TRIM37 Inhibitors

Chemical inhibitors of TRIM37 can impede the protein's function through various mechanisms by mainly targeting the ubiquitin-proteasome system, which is integral to its role in protein turnover and degradation. MG132, Bortezomib, Lactacystin, Epoxomicin, PI-1840, Withaferin A, Carfilzomib, Oprozomib, and Nelfinavir are proteasome inhibitors that lead to the accumulation of ubiquitinated proteins in the cell. By preventing the proteasome from degrading proteins tagged by TRIM37, these inhibitors can result in the disfunction of TRIM37 and an aberrant buildup of its substrates, which may interfere with cellular homeostasis. This accumulation can hinder TRIM37's ability to regulate protein quality control, as it relies on the proteasome to degrade proteins it has marked for destruction.

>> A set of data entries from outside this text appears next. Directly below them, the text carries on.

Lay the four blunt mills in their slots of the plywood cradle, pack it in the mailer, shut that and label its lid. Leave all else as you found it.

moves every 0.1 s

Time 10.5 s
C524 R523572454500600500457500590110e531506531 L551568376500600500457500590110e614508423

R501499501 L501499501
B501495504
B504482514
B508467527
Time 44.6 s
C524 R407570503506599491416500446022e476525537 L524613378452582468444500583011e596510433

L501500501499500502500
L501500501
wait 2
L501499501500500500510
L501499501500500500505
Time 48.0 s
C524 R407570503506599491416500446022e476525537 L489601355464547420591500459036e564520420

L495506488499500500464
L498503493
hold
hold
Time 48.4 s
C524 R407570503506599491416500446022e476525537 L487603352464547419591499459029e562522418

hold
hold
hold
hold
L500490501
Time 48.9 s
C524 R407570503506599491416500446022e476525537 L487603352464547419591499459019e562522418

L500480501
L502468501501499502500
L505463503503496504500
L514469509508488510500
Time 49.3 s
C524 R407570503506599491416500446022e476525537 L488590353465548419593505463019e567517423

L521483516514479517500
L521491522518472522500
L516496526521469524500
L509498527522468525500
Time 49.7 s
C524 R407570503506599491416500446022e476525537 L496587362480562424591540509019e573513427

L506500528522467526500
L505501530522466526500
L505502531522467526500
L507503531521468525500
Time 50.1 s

Additionally, Chloroquine and Concanamycin A disrupt the lysosomal degradation pathway. Chloroquine raises the pH in lysosomes, which may impair the degradation of proteins that TRIM37 has targeted for lysosomal degradation. Similarly, Concanamycin A, as a V-ATPase inhibitor, can disturb lysosomal acidification, potentially impeding the breakdown of TRIM37's substrates within the lysosome. By interfering with the degradation process in lysosomes, these inhibitors can indirectly inhibit the functionality of TRIM37 regarding proteins destined for this degradation pathway. Meanwhile, MLN4924 inhibits the NEDD8-activating enzyme, which is crucial for the neddylation process that modifies cullin-RING ubiquitin ligases, a class of enzymes that TRIM37 could be functionally associated with. Inhibition of this upstream process can have downstream effects on TRIM37's activity, as it may rely on the proper functioning of the neddylation pathway to exert its effects on protein ubiquitination and subsequent degradation.